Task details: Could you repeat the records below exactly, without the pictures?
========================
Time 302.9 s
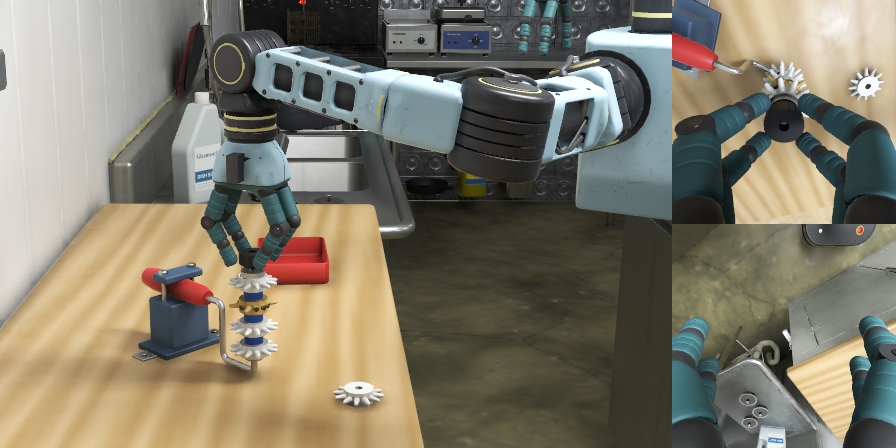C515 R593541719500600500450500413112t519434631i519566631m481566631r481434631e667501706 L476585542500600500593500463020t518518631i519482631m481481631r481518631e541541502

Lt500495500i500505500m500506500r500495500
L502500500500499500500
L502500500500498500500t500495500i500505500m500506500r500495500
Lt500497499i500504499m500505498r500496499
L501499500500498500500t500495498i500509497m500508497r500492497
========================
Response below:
Time 302.9 s
C515 R593541719500600500450500413112t519434631i519566631m481566631r481434631e667501706 L476585542500600500593500463020t518518631i519482631m481481631r481518631e541541502

Lt500495500i500505500m500506500r500495500
L502500500500499500500
L502500500500498500500t500495500i500505500m500506500r500495500
Lt500497499i500504499m500505498r500496499
L501499500500498500500t500495498i500509497m500508497r500492497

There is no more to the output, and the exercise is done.